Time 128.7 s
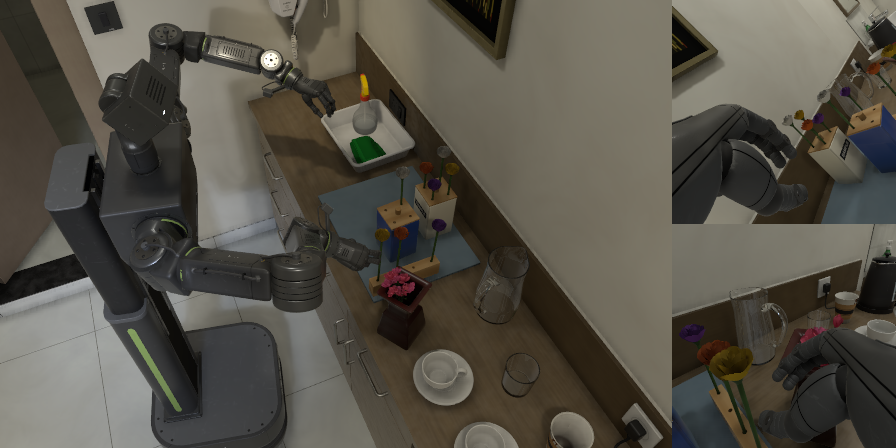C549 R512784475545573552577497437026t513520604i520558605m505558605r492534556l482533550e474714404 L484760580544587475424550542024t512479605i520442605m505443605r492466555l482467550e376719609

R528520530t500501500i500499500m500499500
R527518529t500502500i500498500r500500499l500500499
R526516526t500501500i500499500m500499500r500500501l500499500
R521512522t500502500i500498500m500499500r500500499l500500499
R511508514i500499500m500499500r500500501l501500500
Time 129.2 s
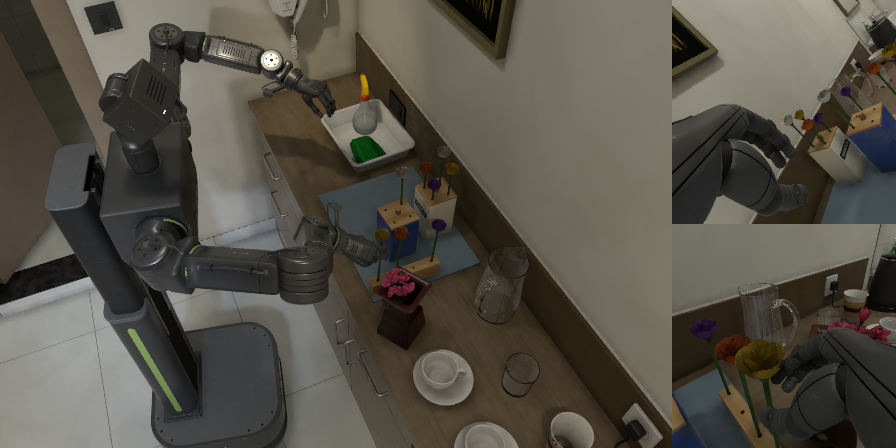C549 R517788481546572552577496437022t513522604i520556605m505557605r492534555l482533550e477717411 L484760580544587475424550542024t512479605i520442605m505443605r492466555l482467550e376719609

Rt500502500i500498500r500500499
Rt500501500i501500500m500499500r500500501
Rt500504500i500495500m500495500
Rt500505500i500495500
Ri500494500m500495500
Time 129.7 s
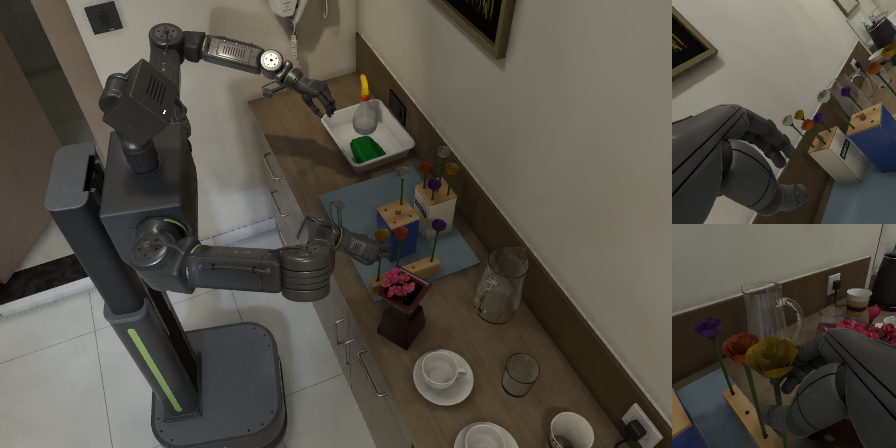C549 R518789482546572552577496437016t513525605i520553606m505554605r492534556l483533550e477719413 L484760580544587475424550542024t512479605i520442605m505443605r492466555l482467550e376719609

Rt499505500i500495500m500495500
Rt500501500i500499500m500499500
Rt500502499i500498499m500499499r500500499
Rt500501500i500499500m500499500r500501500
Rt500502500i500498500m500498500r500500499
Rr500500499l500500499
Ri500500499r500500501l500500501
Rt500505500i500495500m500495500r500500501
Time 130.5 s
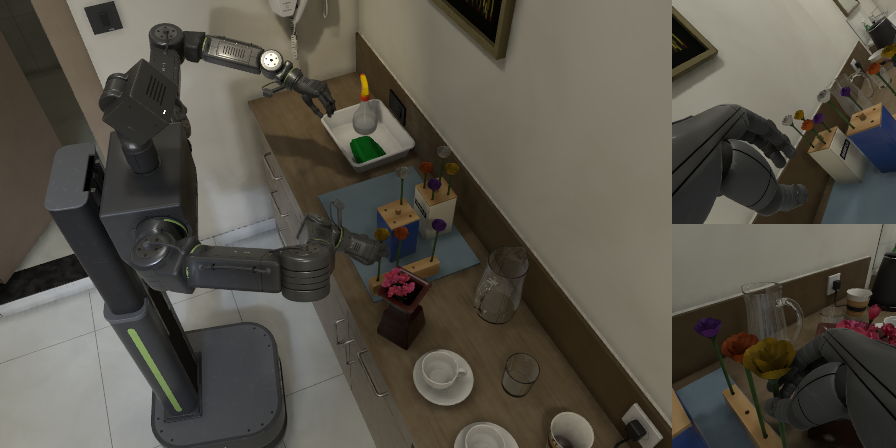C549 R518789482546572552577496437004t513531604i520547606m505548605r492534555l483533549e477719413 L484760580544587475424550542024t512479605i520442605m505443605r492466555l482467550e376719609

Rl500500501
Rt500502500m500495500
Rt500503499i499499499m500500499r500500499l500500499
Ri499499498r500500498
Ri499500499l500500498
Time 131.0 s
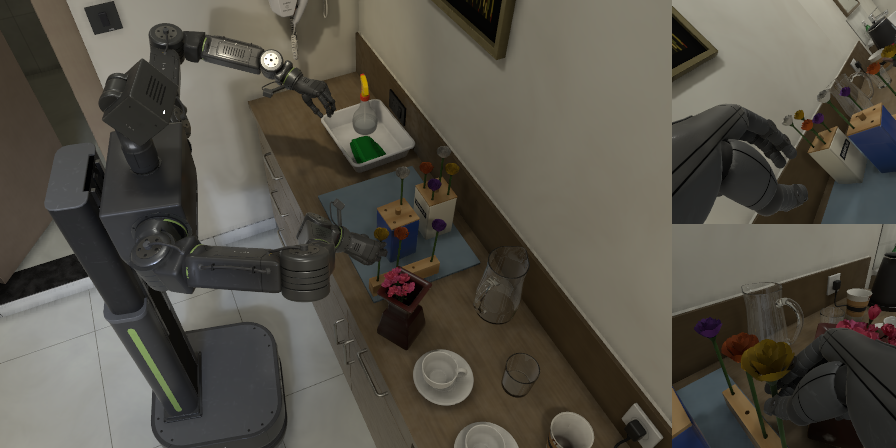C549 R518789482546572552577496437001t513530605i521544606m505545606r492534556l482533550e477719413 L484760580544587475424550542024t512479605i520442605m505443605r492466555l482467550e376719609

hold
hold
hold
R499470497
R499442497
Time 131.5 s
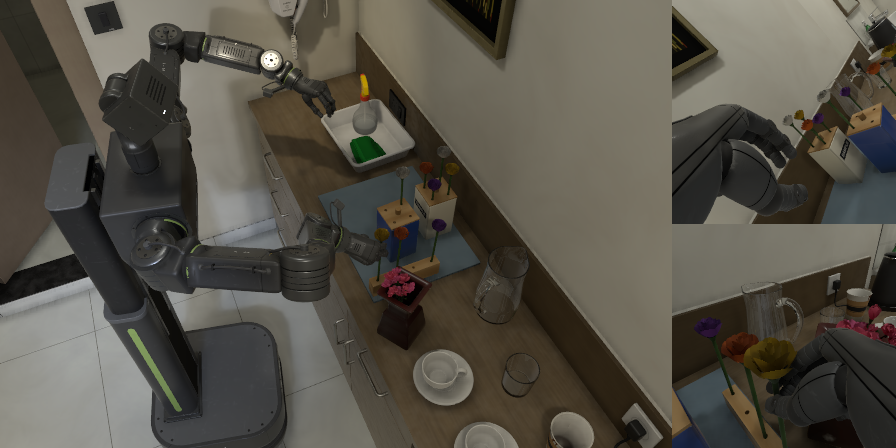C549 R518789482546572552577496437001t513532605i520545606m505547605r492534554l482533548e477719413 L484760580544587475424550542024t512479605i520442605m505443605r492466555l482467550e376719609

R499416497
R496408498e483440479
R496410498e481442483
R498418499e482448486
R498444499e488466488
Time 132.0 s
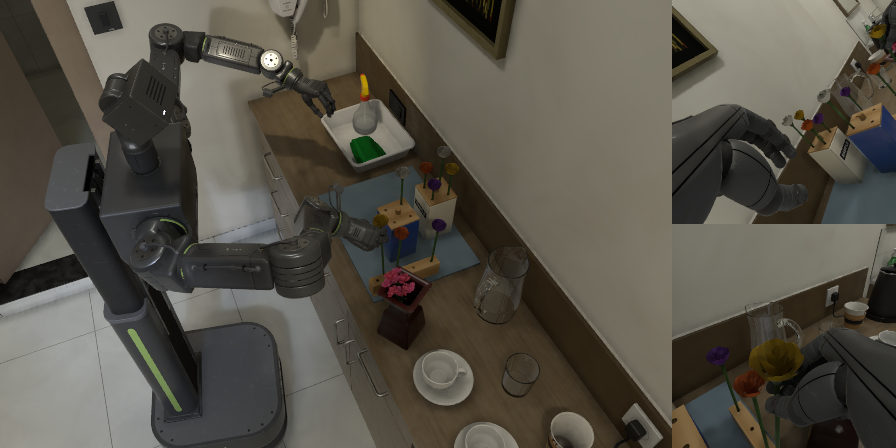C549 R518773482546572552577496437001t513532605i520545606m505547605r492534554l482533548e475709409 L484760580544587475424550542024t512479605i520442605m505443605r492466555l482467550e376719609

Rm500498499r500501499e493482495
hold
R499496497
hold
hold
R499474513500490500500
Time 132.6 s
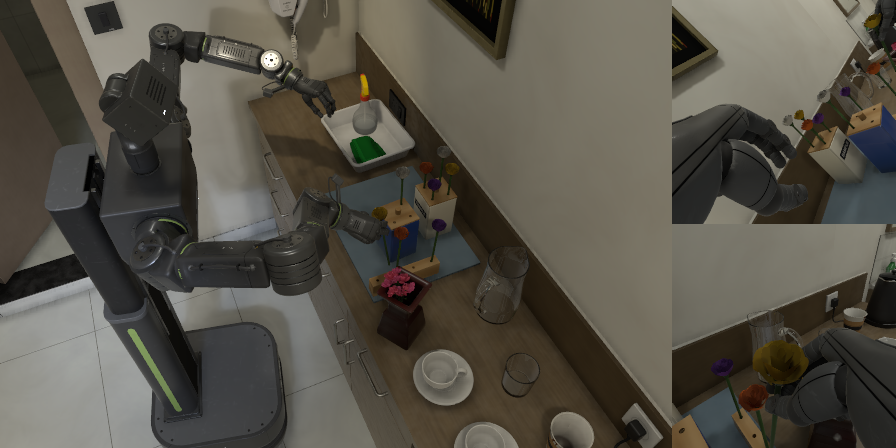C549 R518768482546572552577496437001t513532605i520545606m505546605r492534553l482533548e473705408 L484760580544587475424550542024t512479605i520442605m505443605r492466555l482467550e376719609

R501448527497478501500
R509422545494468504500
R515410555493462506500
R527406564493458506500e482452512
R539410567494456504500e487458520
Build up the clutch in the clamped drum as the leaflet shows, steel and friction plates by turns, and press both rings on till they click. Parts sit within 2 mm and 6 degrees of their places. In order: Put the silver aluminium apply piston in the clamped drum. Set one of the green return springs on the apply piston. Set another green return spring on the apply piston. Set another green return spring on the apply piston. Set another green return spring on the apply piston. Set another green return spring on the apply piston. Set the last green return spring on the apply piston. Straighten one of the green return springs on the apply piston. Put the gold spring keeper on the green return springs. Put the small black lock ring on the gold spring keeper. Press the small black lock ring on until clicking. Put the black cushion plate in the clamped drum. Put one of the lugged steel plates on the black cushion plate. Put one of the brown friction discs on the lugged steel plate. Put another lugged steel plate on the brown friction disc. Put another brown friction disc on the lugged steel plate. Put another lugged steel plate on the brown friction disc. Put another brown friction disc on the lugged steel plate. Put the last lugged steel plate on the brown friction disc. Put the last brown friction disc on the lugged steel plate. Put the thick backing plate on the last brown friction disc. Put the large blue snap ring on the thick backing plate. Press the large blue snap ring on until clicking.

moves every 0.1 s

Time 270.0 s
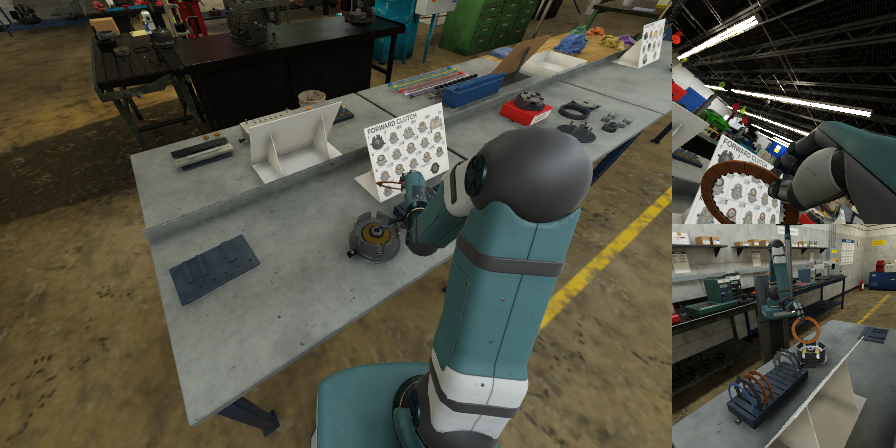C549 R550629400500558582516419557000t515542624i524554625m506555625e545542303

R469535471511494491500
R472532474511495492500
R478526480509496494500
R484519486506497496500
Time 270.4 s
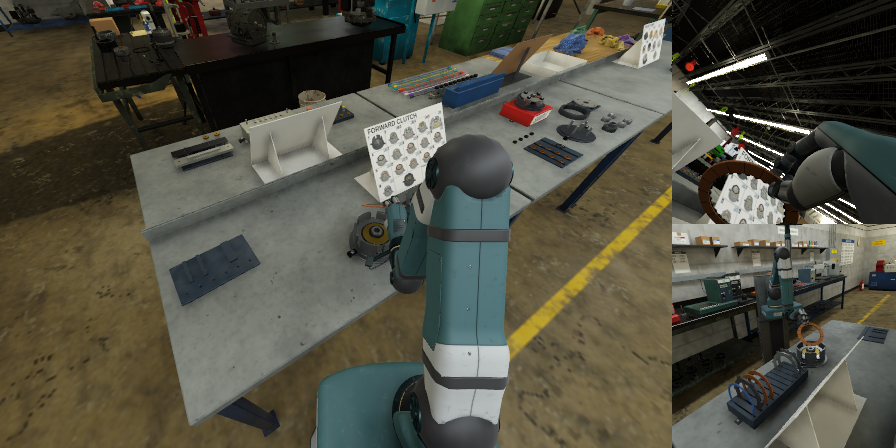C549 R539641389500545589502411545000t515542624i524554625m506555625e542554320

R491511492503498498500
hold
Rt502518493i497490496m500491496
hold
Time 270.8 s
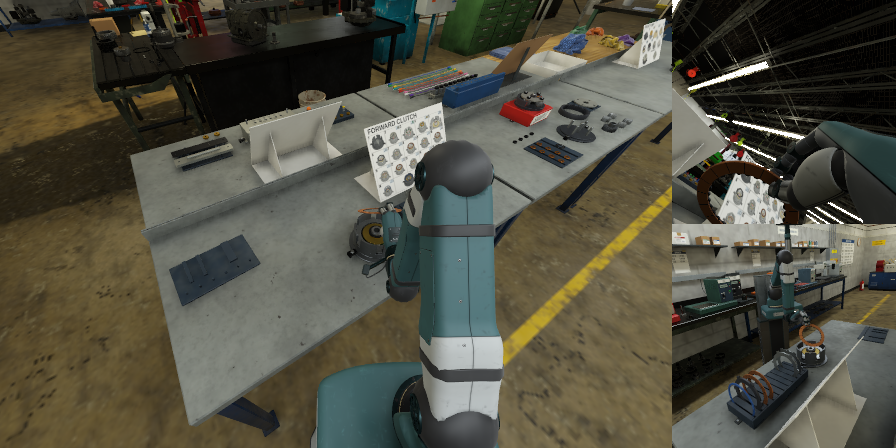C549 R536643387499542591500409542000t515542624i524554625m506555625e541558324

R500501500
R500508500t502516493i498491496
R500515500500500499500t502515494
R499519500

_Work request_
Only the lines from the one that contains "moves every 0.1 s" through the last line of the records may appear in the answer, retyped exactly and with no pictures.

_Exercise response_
moves every 0.1 s

Time 270.0 s
C549 R550629400500558582516419557000t515542624i524554625m506555625e545542303

R469535471511494491500
R472532474511495492500
R478526480509496494500
R484519486506497496500
Time 270.4 s
C549 R539641389500545589502411545000t515542624i524554625m506555625e542554320

R491511492503498498500
hold
Rt502518493i497490496m500491496
hold
Time 270.8 s
C549 R536643387499542591500409542000t515542624i524554625m506555625e541558324

R500501500
R500508500t502516493i498491496
R500515500500500499500t502515494
R499519500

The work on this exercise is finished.